Ibn al-Shatir also invented a timekeeping device called "Sandūq al‐Yawāqīt li maʿrifat al-Mawāqīt" (صندوق اليواقيت لمعرفة المواقيت jewel box), which incorporates both a universal sundial and a magnetic compass. He invented it for the purpose of finding the times of prayers. The "Sandūq al‐Yawāqīt li maʿrifat al-Mawāqīt" had a moveable hole in it which allowed the user to find the hour angle of the sun. If this angle was suitable with the horizon, then the user could use it as a polar sundial. This device is preserved in the museum of Aleppo (largest museum in the city of Aleppo, Syria). He also created a sundial which was placed on top of the Madhanat al-Arus (The Minaret of the Bride) in the Umayyad Mosque. The sundial was created on a slab of marble which was approximately 2 meters by 1 meter. The sundial being engraved on the marble was so that Ibn al-Shatir could read the time of the day in equinoctial (equal times) hours for the prayer times. This sundial was later removed in the eighteenth century and a replica was put in its place. The original sundial was placed in the Damascus archeology museum. He also created another sundial but in smaller dimensions (12 cm x 12 cm × 3 cm) to find out the prayer times of midday and the afternoon. This sundial was able to tell the local meridian and the direction of Mecca (located in Saudi Arabia).
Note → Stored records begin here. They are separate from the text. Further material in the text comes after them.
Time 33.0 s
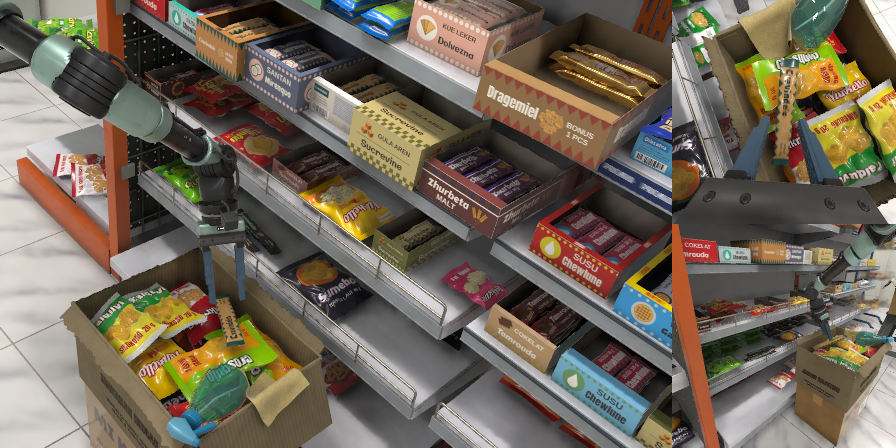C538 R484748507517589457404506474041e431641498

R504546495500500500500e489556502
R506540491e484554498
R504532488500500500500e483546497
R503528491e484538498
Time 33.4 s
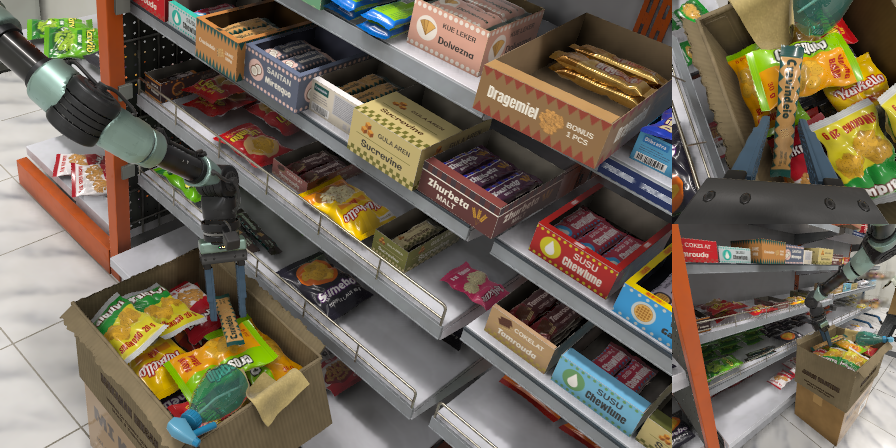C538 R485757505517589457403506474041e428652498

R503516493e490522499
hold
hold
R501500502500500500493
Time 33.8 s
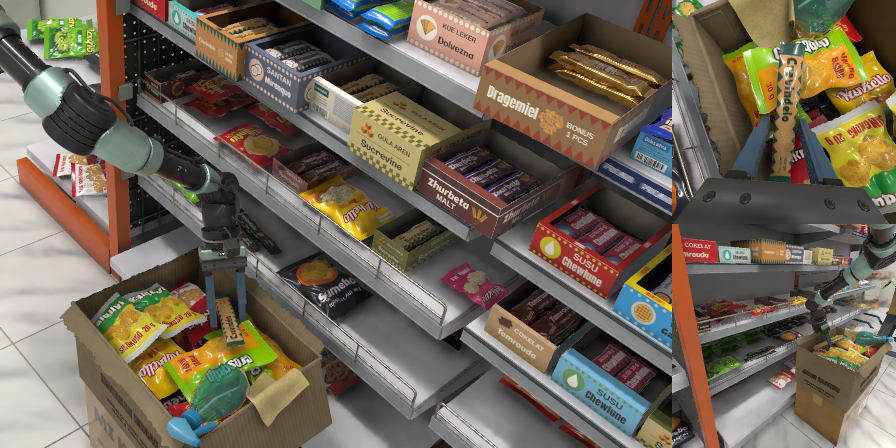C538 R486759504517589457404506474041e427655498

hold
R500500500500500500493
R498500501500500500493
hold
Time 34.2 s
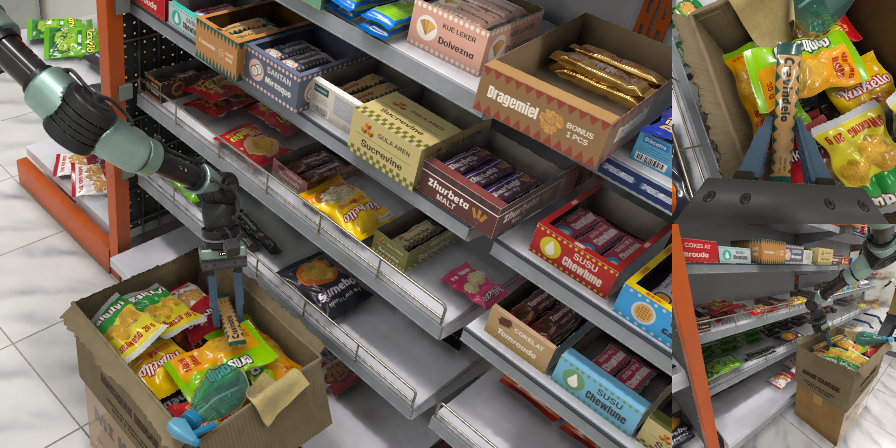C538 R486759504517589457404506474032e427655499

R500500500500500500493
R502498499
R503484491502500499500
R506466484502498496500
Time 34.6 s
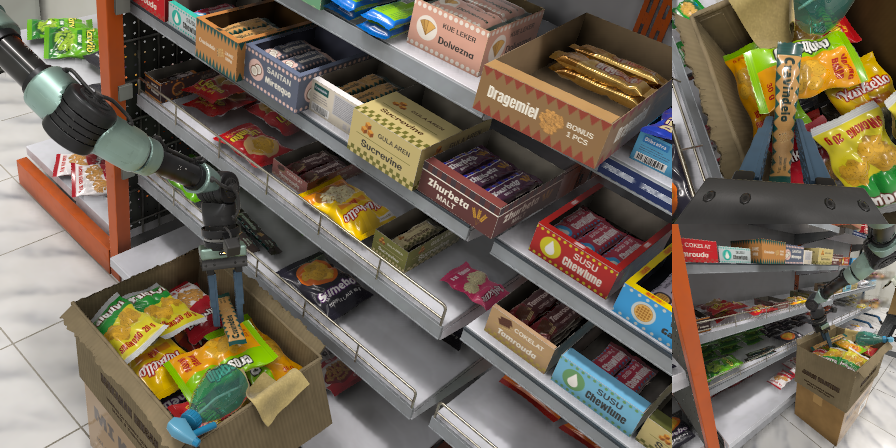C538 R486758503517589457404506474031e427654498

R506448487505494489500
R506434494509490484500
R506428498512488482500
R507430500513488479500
Other notable instruments made by him include a reversed astrolabe and an astrolabic clock. The astrolabe that he created was called the al‐āla al‐jāmiʿa (الآلة الجامعة the universal instrument). This astrolabe was created by Ibn al-Shatir when he wrote on the ordinary planispheric astrolabe and when he wrote on the two most common quadrants (the astrolabic and the trigonometric varieties). These two common quadrants were modified versions of the sine quadrant. He also created a set of tables that had values of spherical astronomical functions for prayer times. The tables displayed the times for the morning, afternoon, and evening prayers. The latitude that was used to create the table was 34° (which was correspondent to a location north of Damascus).